In conclusion, evidence from RCTs have suggested plausible beneficial effects of oral Mg supplementation for improving some lipid parameters, but improvements were only evident in individuals with dyslipidemia. Therefore, longer and larger trials and prospective cohort studies on this topic are still required.

3. Dietary Magnesium and Cardiovascular Disease

Most of the scientific literature on dietary Mg intake and CVD derive from prospective studies. Recently, an increasing number of meta-analyses have summarized previous literature on this topic, thus providing a more concise and public health-directed overview. The present section focuses on the evidence from epidemiological studies in relation with dietary Mg intake and major CVD events, as well as with CV death.

3.1. Stroke

Current scientific evidence on dietary Mg and the risk of stroke is mostly available from prospective cohort studies in North American, European and, to a lesser degree, from Asian populations. Previous and more recent meta-analyses have exemplified the available data [3,42,43,44], reporting similar results on the dose-dependent protective effect of Mg intake on stroke risk.
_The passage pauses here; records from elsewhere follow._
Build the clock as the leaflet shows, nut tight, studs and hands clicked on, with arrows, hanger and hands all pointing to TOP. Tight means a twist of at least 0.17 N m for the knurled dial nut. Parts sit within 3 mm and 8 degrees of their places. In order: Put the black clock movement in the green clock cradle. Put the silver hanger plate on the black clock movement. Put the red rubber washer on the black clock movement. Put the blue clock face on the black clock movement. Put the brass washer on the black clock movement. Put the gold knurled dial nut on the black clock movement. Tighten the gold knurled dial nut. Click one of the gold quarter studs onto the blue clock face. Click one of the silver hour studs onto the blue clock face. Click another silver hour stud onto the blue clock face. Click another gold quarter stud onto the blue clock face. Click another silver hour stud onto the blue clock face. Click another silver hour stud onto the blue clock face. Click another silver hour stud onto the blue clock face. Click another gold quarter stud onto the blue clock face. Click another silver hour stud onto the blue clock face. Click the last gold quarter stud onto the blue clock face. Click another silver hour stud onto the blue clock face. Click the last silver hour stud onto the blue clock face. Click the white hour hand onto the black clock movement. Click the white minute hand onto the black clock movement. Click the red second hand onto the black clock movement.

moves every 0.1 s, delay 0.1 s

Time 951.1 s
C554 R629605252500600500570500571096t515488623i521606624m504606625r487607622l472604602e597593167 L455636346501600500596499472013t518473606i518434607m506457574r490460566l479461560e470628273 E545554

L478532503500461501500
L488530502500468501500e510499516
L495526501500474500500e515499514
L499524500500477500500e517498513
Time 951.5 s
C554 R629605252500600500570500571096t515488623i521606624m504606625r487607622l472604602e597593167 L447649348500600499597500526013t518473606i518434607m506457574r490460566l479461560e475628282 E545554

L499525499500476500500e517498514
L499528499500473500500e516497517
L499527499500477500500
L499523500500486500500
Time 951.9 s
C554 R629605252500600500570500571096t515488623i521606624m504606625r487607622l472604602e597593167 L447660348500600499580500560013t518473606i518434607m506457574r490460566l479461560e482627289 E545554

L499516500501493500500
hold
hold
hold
While previous meta-analyses have reported between 2% and 13% protection against total stroke for an increment of 100 mg/day intake of dietary Mg [42,43,44], Fang et al. have confirmed this protective effect in the most updated analysis conducted in 2016, including fourteen prospective cohort studies [3]. In this updated meta-analysis, the authors have also reported 22% lower risk of stroke (RR: 0.88; 95% CI, 0.82, 0.95) in those individuals in the highest vs. the lowest categories of dietary Mg intake, which is in agreement with findings reported in previous studies [43]. It is important to highlight that these meta-analyses have shown null to low heterogeneity between studies, they have found no evidence of publication bias and they included studies adjusting for several potential confounders. Taken together, current evidence from prospective studies in large populations across the world indicated a dose-dependent inverse association between dietary Mg and stroke incidence.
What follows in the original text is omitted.